可以查询试验中的运行，以返回与特定属性和标记匹配的运行列表。

Python SDK
Azure CLI

适用于：Azure Machine Learning SDK v1 for Python

list(exp.get_runs(properties={"author":"azureml-user"},tags={"quality":"fantastic run"}))
list(exp.get_runs(properties={"author":"azureml-user"},tags="worth another look"))

适用于：Azure CLI ml extension v1

Azure CLI支持 JMESPath 查询，可用于根据属性和标记筛选运行。若要将 JMESPath 查询与Azure CLI配合使用，请使用 --query 参数指定它。以下示例演示了一些使用属性和标记的查询：

# list runs where the author property = 'azureml-user'
az ml run list --experiment-name experiment [?properties.author=='azureml-user']
# list runs where the tag contains a key that starts with 'worth another look'
az ml run list --experiment-name experiment [?tags.keys(@)[?starts_with(@, 'worth another look')]]
# list runs where the author property = 'azureml-user' and the 'quality' tag starts with 'fantastic run'
az ml run list --experiment-name experiment [?properties.author=='azureml-user' && tags.quality=='fantastic run']
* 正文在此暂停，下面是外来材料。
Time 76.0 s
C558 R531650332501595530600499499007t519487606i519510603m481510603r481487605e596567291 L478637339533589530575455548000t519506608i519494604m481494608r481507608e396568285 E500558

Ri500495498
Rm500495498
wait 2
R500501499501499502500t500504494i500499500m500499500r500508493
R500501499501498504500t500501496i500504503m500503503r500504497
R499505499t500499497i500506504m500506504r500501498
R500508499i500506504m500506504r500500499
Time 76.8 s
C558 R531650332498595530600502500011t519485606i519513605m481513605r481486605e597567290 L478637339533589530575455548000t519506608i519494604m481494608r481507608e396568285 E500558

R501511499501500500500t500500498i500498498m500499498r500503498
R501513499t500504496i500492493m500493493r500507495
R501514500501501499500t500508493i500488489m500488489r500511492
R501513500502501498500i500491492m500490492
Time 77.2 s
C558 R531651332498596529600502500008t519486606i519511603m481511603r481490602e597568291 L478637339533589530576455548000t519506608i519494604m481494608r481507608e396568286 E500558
有关查询Azure CLI结果的详细信息，请参阅 Query Azure CLI命令输出。

取消运行或使其失败

如果您发现错误，或者运行耗时过长以至无法完成，您可以取消运行。

Python SDK
Azure CLI

适用于：Azure Machine Learning SDK v1 for Python

若要使用 SDK 取消运行，请使用 cancel() 以下方法：

src = ScriptRunConfig(source_directory='.', script='hello_with_delay.py')
local_run = exp.submit(src)
print(local_run.get_status())

local_run.cancel()
print(local_run.get_status())

如果运行完成但包含错误（例如，你使用了不正确的训练脚本），请使用 fail() 该方法将其标记为失败。
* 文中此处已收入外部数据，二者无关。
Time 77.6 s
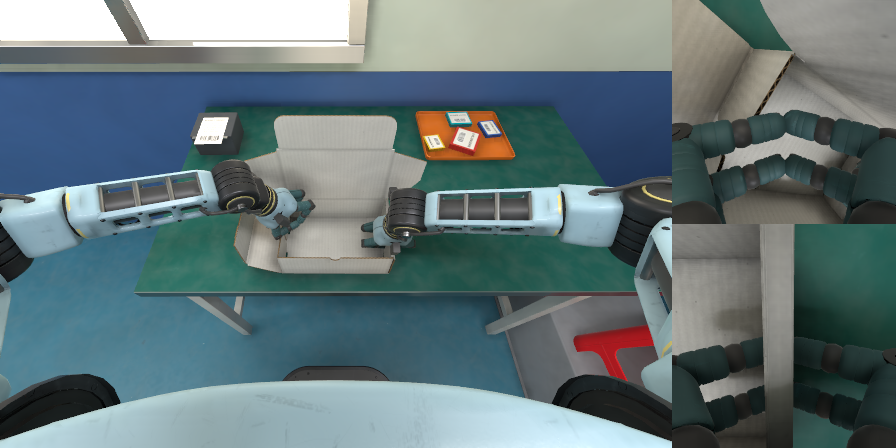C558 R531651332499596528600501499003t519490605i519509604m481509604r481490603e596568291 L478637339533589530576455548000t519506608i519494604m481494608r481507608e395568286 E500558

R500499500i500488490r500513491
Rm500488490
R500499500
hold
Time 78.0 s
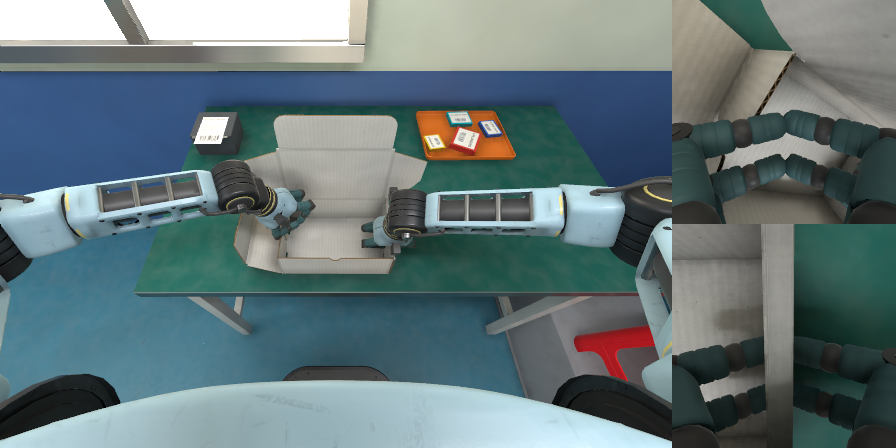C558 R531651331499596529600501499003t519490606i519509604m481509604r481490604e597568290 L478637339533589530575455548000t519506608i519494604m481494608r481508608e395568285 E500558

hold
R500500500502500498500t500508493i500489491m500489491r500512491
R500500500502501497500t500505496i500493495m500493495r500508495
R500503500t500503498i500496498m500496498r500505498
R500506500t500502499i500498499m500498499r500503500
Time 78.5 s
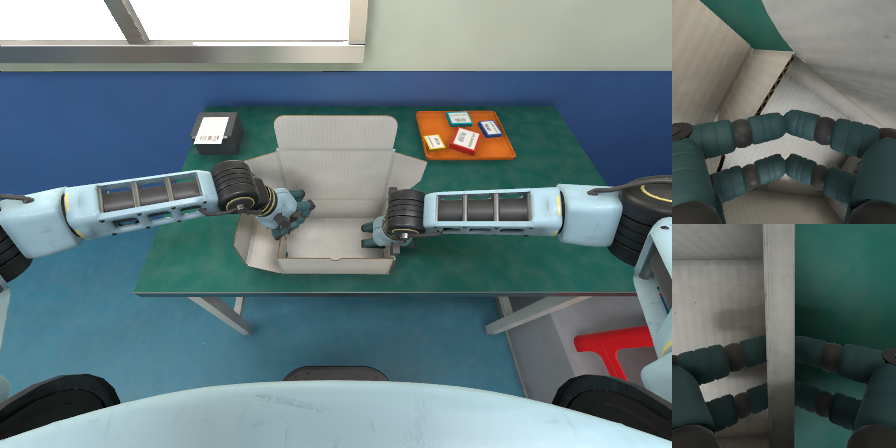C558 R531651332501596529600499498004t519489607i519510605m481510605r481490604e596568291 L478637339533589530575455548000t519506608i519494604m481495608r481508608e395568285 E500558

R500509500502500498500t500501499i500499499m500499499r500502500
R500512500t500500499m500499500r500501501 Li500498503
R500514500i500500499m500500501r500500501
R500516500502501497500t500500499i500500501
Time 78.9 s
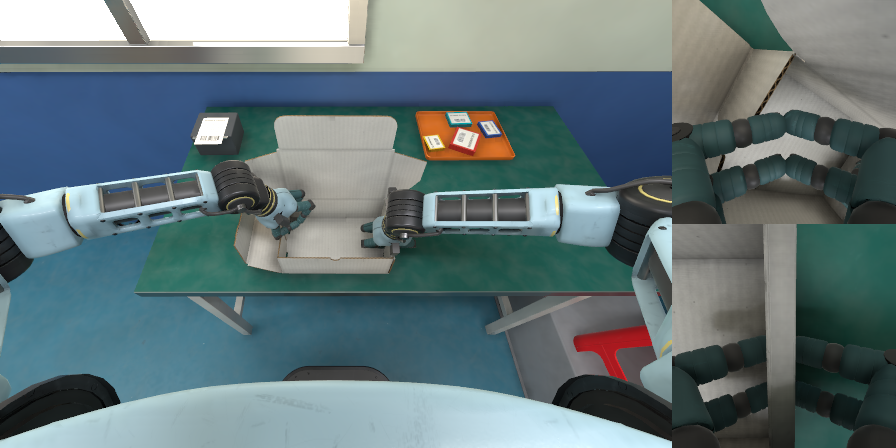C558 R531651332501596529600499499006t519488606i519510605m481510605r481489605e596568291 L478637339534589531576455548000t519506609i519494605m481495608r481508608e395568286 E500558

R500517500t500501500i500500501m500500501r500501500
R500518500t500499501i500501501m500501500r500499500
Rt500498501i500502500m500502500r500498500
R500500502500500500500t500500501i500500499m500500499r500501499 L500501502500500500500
local_run = exp.submit(src)
local_run.fail()
print(local_run.get_status())

适用于：Azure CLI ml extension v1

若要使用 CLI 取消运行，请使用以下命令。请将 runid 替换为运行的 ID。

az ml run cancel -r runid -w workspace_name -e experiment_name

有关详细信息，请参阅 az ml run cancel。

创建子运行

适用于：Azure Machine Learning SDK v1 for Python

创建子运行可将相关的运行组合到一起，例如，以完成不同的超参数优化迭代。

注意

只能使用 SDK 创建子运行。

此代码示例使用 hello_with_children.py 脚本，通过 child_run() 方法从已提交的运行内部创建包含五个子运行的批：

!more hello_with_children.py
src = ScriptRunConfig(source_directory='.', script='hello_with_children.py')

local_run = exp.submit(src)
local_run.wait_for_completion(show_output=True)
print(local_run.get_status())

with exp.start_logging() as parent_run:
    for c,count in enumerate(range(5)):
        with parent_run.child_run() as child:
            child.log(name="Hello from child run", value=c)

注意

当子运行超出子运行的范围时，会自动标记为已完成。

若要有效地创建多个子运行，请使用 create_children() 该方法。由于每次创建操作都会造成网络调用，因此，创建一批运行比逐个创建更为高效。

提交子运行

可以从父运行提交子运行。使用此方法可以创建父运行和子运行的层次结构。无法创建无父子运行：即使父运行仅启动子运行，层次结构仍是必需的。所有运行的状态都是独立的：即使一个或多个子运行已被取消或失败，父运行仍可以处于"Completed"成功状态。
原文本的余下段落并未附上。